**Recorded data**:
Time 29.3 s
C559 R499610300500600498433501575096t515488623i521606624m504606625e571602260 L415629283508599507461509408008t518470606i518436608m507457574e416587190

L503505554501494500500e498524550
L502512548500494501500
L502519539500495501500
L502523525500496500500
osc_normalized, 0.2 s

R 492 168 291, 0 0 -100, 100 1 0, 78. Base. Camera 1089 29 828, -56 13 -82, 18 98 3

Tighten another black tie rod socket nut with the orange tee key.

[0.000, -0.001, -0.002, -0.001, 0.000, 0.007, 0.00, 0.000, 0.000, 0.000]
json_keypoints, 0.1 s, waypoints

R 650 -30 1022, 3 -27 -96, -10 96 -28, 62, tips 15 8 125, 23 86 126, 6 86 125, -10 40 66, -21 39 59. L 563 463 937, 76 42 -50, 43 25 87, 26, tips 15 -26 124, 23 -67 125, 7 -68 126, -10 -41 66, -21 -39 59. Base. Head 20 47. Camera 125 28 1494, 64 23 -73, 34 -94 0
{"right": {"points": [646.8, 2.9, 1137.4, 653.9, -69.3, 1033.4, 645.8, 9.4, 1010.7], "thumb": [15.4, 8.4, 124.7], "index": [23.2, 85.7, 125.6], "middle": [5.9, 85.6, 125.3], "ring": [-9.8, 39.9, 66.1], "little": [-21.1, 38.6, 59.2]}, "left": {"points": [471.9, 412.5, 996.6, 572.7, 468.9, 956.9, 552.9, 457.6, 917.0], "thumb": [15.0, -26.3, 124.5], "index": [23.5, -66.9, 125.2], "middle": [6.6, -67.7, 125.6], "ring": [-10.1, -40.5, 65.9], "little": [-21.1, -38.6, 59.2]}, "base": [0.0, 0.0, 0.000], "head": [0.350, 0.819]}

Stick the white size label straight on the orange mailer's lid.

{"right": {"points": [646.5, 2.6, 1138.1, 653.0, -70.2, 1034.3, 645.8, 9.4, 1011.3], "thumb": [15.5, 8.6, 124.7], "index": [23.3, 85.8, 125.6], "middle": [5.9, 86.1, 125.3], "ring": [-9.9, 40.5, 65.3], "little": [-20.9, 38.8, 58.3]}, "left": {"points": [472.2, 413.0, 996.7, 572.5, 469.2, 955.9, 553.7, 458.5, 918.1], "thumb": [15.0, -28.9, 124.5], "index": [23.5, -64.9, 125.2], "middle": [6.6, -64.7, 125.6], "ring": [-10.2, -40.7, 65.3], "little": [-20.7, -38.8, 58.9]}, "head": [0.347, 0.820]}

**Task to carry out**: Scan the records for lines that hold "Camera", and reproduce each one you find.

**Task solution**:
R 492 168 291, 0 0 -100, 100 1 0, 78. Base. Camera 1089 29 828, -56 13 -82, 18 98 3
R 650 -30 1022, 3 -27 -96, -10 96 -28, 62, tips 15 8 125, 23 86 126, 6 86 125, -10 40 66, -21 39 59. L 563 463 937, 76 42 -50, 43 25 87, 26, tips 15 -26 124, 23 -67 125, 7 -68 126, -10 -41 66, -21 -39 59. Base. Head 20 47. Camera 125 28 1494, 64 23 -73, 34 -94 0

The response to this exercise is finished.